You’ve spoken before about how The Big Sick plays around with the structure of the romantic comedy, and how the second act is different than other romantic comedies. Do you want to speak a little bit about how you, Kumail, and co-writer Emily Gordon have played around with the structure of the typical romantic comedy?

Well, I mean, in a typical romantic comedy, the second act of the movie would normally be where the two characters fall in love, and that’s where you see them really get to know each other, and it’s where the audience gets to really invest in the relationship, and in a normal movie, you don’t want to see them breaking up until closer to the end of the movie, and then you’re going, “Oh no! I want them to get back together!”

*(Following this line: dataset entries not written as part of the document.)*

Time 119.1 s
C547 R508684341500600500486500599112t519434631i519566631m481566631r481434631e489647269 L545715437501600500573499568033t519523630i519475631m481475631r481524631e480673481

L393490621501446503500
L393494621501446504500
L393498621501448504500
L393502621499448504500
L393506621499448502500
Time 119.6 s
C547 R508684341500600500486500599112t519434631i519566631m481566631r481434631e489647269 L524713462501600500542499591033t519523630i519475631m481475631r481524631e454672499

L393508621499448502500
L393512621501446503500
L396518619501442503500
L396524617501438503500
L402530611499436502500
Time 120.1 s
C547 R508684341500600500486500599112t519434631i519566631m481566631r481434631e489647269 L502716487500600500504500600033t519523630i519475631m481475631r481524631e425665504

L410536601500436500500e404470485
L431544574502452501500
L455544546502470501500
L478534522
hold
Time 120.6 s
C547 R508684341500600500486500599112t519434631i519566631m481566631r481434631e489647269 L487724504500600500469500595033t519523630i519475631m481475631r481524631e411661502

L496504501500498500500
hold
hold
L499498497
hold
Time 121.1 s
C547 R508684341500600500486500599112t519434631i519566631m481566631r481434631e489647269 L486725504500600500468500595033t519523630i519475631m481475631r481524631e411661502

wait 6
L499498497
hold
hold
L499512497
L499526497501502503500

So, [here] we had to sort of squeeze an entire movie’s worth of a relationship into the first act. And, the reason we needed to do that was so the audience felt… We need to really get to know Emily by the end of the first act of the movie, so that when she goes into the coma, we feel the loss of her. We feel like we know her, we feel like we miss her, we feel like we know what their relationship is and how strong their connection is, how unique it is. And so, again, in a typical movie of this nature, they would’ve only met a few times and gone on a date [by the end of the first act], and had one or two conversations or something, and so … Then you have to figure out, well now we have an entire act’s worth of the movie, where she’s not there anymore, this character that we’ve gotten to know so well. So how’s that gonna work? It’s just a lot of… blueprinting that goes into figuring out what the mechanics of that are.

Even though, to a certain extent, the story tells itself, there are a lot of moments along the way where you could go in the wrong direction, and I’m a big believer of the idea that the audience can be deeply affected by one false move. One false move can lose the audience for 15 minutes or something. One little thing that takes you out of the story, or points you in the wrong direction can have a really big effect on everything. There’s just a lot of calibration going on, for me anyway, to get it so that we remind you of here at the right moment, and maybe we let you forget about her for a little while… All these little things that go on behind the scenes so that audience is going along with the story in the way that we would like them to.

You’ve had three romantic comedies. What were the things that you’ve learned from The Baxter, to Hello, My Name is Doris, to The Big Sick, that have informed you as a director?

With each film, I’ve gotten more comfortable with the dramatic stuff. And that… The thin line between comedy and drama, and that line is becoming thinner for me. So, with each one of these projects, I guess I’ve maybe become a little bit more comfortable going into the dramatic scenes and seeing them as being exciting and as being woven into what’s gonna make the movie work as the comedic scenes. And so in The Baxter, there’s a couple little moments that hinted at some drama, that are some of my favorite scenes in the movie.

And then, with Hello, My Name is Doris, you know, with Sally Field really wanting to highlight those scenes, and her kind of bringing that out in me, going “Yeah, you know what, I can do this. I have it in me, and that’s who I am really.” And then with The Big Sick, we sort of really let that all hang out. And, that’s not to say that I want to do just dramas at all, I don’t, but I do think that’s what life is like. Life is both.

And it’s just a process of you becoming more comfortable with the less comedic side and the more dramatic side?

Yeah, and also as a director learning, literally learning about picking camera angles and just being a more confident director, what’s important to me, as a director, how to get what I need. In The Baxter, there was a lot of me just kind of letting other people make a lot of the decisions, that now I understand that I need to make those decisions and, I need to fight for certain things that I know from experience now, “No, I’m gonna have to fight for that, we need that.” There’s so many things that, especially with directing, experience is invaluable in terms of, “I’ve been here before, we have to get that shot.” “We will regret it if we don’t get it,” things like that. The evolution. It’s taken a lot… It’s been a long road for me, it’s been a long road.